Early love is like playing poker. You know exactly what your cards are, but you have no idea what your opponent might be ready to lay down. Sometimes, your position may not be very strong, but you can bluff your way through the game and still come out on top. Either way, it's always fun and exciting.
When I started playing poker....er, I mean courting...with Jenny, I hadn't been dealt very good cards. I had been home from my mission for almost three years and my actions in prior relationships had been much like a bull in a china closet. Needless to say, although I felt I knew how to play poker, I wasn't very good at it.
I'm sure Jenny is good at playing poker. For whatever reason, though, she always decided to show me her cards before I could even place a bet (in other words, she had no problem telling me exactly what she was thinking about "us"). I remember sitting with her on the couch at my apartment one afternoon before we started dating when she said something to the effect of, "Gosh, I really want to cuddle with you, but just don't know if I should!" Interestingly enough, I had been thinking the same thing, but certainly wouldn't have laid my cards on the table like that. With Jenny constantly showing me her cards and letting me win, our relationship progressed throughout the year.
That's not to say we didn't have stumbling blocks and disagreements, though. We even stopped dating for a short period of time because of our petty differences. But when you truly fall in love, you fall in love with the person, not just specific attributes. You love the whole package with all its beautiful imperfections and potential for divinity. Something I learned is that, if for no other reason, I should always love Jenny just because she puts up with me and my weaknesses like no one else can. She obviously has much more to offer (energy, humor, incredible beauty, love for everyone, fun-going personality, etc), and I appreciate every little part of her in my life.
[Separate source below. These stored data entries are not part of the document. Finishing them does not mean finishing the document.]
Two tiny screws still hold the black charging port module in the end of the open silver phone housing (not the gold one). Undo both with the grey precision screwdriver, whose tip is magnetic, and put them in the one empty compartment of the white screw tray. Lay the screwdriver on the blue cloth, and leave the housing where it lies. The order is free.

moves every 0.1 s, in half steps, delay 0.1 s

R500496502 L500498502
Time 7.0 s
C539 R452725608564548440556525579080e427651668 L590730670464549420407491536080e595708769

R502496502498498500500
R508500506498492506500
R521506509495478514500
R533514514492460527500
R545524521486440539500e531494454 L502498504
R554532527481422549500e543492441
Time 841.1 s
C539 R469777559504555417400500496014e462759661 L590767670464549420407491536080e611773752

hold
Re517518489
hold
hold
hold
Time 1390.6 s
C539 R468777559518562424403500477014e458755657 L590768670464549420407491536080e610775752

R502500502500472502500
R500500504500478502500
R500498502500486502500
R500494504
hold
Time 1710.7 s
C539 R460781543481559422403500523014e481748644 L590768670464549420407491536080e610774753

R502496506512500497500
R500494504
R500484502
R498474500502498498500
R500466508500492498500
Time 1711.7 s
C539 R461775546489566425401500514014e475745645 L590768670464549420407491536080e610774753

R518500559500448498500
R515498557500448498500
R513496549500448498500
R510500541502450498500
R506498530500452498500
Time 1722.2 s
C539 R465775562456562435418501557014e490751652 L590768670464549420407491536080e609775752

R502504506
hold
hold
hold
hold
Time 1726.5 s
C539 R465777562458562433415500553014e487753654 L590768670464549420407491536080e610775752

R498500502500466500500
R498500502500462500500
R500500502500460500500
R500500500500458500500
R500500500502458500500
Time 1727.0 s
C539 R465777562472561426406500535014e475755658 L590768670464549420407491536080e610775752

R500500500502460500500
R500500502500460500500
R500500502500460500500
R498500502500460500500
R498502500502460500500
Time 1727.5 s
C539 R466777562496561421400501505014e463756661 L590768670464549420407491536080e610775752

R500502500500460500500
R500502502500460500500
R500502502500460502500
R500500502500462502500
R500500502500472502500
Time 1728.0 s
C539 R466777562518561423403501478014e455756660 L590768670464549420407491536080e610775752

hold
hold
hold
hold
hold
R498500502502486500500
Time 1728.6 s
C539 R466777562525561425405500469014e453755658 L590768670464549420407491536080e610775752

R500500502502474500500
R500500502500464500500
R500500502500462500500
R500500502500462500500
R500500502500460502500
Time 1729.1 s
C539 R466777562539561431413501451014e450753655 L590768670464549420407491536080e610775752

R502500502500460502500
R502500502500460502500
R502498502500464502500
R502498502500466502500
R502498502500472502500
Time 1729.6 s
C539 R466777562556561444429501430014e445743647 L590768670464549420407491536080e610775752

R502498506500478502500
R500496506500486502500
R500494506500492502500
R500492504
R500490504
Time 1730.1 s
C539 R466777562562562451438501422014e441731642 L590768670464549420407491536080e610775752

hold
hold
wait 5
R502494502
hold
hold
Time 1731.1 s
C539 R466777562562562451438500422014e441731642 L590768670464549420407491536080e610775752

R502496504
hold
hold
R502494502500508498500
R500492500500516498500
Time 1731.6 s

Jenny also has very strong patience. Through showing me her cards early and often, it became pretty clear she was ready for marriage and only needed me to pop the question. I pretty much knew I was going to get there, but wanted to really be 100% first - something that, in hindsight, I probably already felt, but didn't realize. When she left for Peru and we had an over-dramatic goodbye at the airport, I knew we were going to be together forever. So, on April 16th, I made one of the biggest purchases of my life and, on April 17th, asked her dad if I could be the one to take care of her from here on out. On May 15th, I popped the question, and the rest is history.
As a very special woman, Jenny intuitively knows what's going to happen before it happens. That's probably why she never had any problem showing me her cards before the game even began. It turns out, Jenny is always right.